Still, when MPEG was developing the Multimedia Linking Application Format (MLAF), it “discovered” that it had developed or was developing several standards – MPEG-7, Compact descriptors for visual search (CDVS), Compact descriptors for video analysis (CDVA) and Media Orchestration.
The collection of these standards (and of others in the early phases of conception or development, e.g. Neural Network Compression and Video Coding for Machines) that help create the Multimedia Linking Environment, i.e. an environment where it is possible to create a link between a given spatio-temporal region of a media object and spatio-temporal regions in other media objects.
This article explains the benfits brought by the MLAF “multimedia linking” standard also for very concrete applications.

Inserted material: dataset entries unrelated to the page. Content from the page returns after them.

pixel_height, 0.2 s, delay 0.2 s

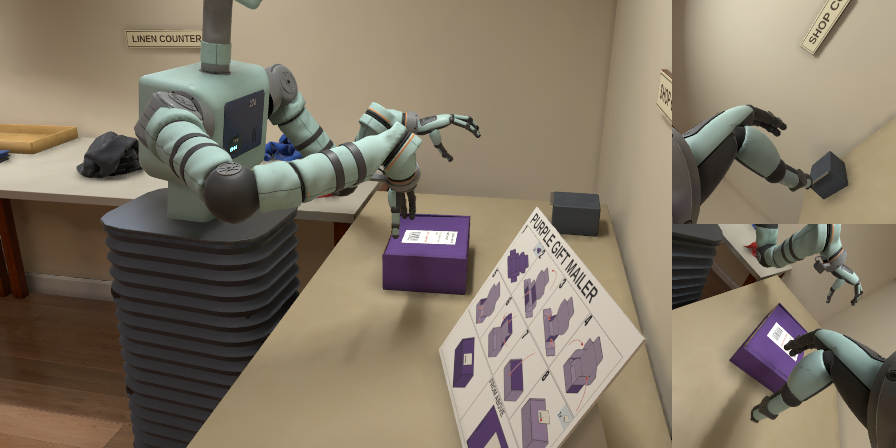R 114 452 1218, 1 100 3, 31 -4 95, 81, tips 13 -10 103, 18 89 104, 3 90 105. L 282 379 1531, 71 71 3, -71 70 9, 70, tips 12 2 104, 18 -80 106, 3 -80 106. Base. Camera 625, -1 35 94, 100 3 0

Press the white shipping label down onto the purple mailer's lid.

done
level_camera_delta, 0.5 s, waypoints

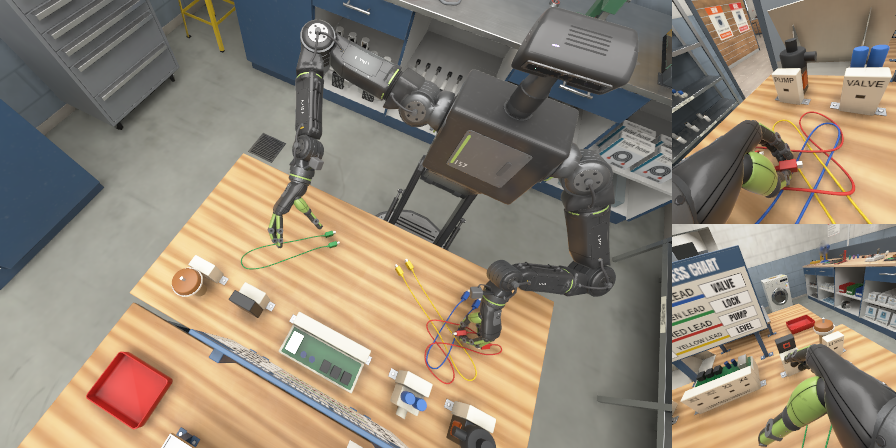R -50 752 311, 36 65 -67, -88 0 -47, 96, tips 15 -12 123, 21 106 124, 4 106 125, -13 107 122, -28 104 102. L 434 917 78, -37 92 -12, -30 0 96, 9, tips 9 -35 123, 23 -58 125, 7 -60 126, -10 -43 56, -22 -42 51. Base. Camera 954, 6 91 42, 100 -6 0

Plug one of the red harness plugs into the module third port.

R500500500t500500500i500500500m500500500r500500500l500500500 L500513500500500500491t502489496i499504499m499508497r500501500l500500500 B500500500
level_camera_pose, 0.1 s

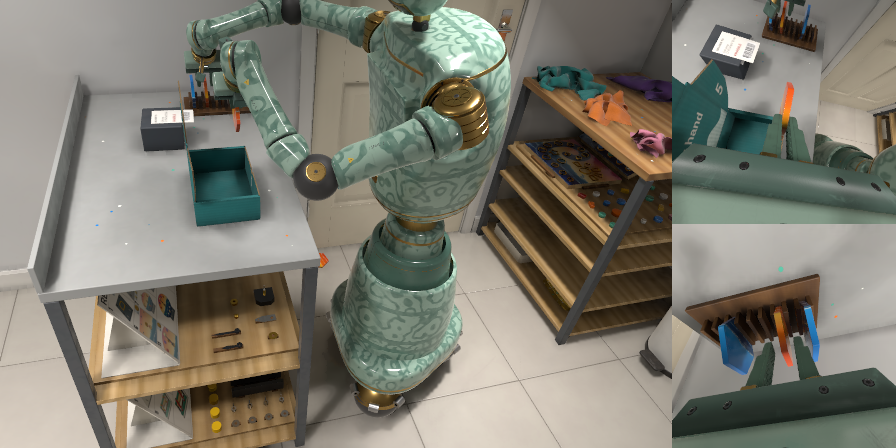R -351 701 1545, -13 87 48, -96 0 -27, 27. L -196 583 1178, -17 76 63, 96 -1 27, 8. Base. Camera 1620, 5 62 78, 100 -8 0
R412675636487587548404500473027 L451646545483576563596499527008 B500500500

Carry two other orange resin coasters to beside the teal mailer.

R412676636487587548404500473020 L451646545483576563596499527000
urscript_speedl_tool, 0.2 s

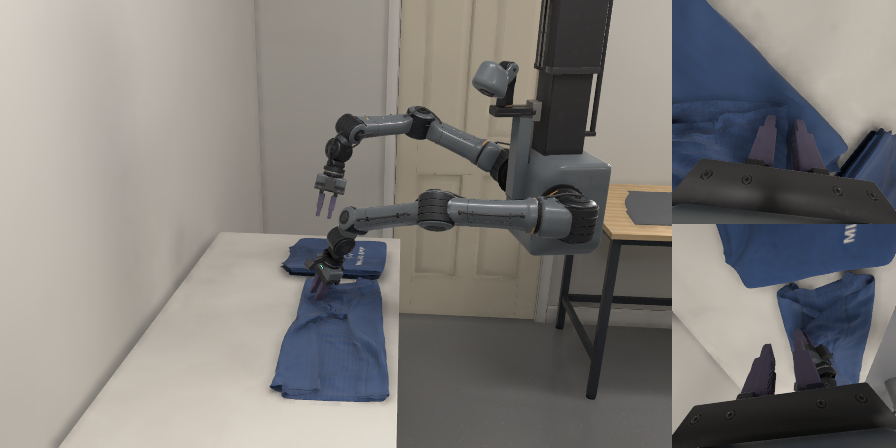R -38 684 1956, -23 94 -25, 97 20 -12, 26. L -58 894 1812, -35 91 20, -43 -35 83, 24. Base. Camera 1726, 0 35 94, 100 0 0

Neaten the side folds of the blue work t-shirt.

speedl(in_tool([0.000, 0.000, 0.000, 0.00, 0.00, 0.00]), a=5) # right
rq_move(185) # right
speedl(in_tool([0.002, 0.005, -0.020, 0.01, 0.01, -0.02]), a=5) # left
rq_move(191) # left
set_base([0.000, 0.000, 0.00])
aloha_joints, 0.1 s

Multimedia Linking Environment
Until a quarter of century ago, virtually the only device that could establish relationships between different media items was the brain. A very poor substitute was a note on a book to record a possible relationship of the place in the book where the note was written with content in the same or different books.

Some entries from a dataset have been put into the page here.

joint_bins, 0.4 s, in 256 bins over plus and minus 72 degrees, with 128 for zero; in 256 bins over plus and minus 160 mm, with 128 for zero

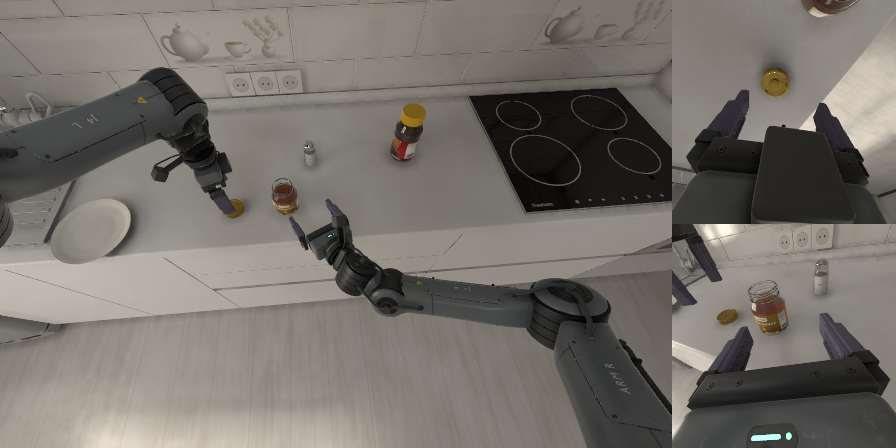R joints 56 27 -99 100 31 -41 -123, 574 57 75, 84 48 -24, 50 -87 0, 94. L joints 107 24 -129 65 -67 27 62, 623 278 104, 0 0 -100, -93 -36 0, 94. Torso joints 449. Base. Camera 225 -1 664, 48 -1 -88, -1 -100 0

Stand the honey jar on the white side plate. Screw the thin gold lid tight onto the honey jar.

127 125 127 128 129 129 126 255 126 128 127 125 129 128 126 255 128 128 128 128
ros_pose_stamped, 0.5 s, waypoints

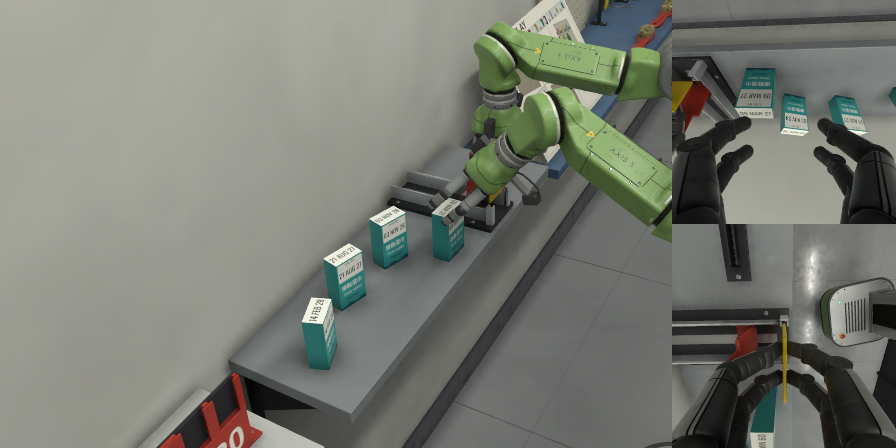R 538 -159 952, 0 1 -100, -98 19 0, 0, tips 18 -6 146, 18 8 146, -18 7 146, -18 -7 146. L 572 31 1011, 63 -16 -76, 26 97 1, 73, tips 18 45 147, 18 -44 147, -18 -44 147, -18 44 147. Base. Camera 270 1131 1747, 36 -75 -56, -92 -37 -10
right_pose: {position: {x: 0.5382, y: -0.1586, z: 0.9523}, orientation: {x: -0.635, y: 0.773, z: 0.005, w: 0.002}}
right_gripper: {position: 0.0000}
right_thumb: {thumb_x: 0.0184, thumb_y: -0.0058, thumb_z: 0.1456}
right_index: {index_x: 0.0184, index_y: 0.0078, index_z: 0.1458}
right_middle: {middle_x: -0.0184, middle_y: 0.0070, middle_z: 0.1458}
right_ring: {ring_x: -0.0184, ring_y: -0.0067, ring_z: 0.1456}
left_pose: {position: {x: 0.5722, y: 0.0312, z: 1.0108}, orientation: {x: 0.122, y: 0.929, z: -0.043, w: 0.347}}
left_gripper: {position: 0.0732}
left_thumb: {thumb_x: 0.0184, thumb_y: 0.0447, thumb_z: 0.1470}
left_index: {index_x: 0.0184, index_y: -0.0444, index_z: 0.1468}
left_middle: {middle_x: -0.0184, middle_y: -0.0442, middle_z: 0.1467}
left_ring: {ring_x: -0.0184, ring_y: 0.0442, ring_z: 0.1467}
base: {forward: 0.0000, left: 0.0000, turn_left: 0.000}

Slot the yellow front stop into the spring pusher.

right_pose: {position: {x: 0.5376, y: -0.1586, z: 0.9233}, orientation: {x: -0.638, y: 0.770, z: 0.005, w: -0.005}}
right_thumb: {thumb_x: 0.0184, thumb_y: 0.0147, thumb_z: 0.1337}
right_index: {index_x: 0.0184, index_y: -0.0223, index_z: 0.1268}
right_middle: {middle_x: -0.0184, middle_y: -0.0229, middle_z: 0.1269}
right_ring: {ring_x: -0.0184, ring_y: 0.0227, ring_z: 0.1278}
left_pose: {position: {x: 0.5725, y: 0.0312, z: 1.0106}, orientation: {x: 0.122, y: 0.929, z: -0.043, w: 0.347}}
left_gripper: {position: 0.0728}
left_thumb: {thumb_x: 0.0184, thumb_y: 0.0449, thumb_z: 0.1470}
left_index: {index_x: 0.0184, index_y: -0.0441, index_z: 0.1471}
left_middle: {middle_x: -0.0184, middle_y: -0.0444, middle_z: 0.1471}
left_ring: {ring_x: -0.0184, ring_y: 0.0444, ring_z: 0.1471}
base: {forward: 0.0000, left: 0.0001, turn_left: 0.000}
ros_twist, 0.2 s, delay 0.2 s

The possibility to link a place in a web page to another place in another web page, or to a media object, was the great innovation brought by the web. However, a quarter of century after a billion web sites and quadrillions of linked web pages, we must recognise that the notion of linking is pervasive one and not necessarily connected with the web.
MPEG has dedicated significant resources to the problem described by the sentence “I have a media object and I want to know which other related media objects exist in a multimedia data base” and represented in the MPEG-7 model depicted the figure below.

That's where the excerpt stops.